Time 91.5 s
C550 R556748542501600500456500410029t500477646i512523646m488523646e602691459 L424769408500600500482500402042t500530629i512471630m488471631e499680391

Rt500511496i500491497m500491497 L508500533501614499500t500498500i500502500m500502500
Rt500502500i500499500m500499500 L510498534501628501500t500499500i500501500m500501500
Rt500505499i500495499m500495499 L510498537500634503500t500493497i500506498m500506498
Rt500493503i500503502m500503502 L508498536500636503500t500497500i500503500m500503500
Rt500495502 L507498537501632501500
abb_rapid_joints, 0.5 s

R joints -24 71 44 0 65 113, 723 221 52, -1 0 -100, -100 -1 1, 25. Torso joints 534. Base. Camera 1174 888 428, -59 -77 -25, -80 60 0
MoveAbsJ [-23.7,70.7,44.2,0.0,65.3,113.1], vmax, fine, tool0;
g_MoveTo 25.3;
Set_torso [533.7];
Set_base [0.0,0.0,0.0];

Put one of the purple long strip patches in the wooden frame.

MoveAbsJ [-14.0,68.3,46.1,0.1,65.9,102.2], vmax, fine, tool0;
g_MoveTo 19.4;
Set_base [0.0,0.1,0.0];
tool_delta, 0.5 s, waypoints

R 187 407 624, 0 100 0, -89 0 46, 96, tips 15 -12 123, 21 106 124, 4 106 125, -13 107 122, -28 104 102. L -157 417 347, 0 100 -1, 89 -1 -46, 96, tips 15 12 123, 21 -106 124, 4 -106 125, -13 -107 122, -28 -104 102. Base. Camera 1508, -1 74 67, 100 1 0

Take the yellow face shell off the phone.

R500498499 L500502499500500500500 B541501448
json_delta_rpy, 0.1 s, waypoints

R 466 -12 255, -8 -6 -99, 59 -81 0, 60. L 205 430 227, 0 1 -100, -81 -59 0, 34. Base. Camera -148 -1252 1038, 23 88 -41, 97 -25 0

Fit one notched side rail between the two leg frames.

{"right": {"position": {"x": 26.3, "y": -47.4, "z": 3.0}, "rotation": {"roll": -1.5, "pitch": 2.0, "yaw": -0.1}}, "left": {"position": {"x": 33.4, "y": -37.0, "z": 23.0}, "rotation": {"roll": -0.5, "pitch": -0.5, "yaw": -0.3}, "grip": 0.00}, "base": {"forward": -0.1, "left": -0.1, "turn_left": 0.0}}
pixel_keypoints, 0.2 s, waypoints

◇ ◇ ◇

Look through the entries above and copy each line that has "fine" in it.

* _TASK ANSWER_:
MoveAbsJ [-23.7,70.7,44.2,0.0,65.3,113.1], vmax, fine, tool0;
MoveAbsJ [-14.0,68.3,46.1,0.1,65.9,102.2], vmax, fine, tool0;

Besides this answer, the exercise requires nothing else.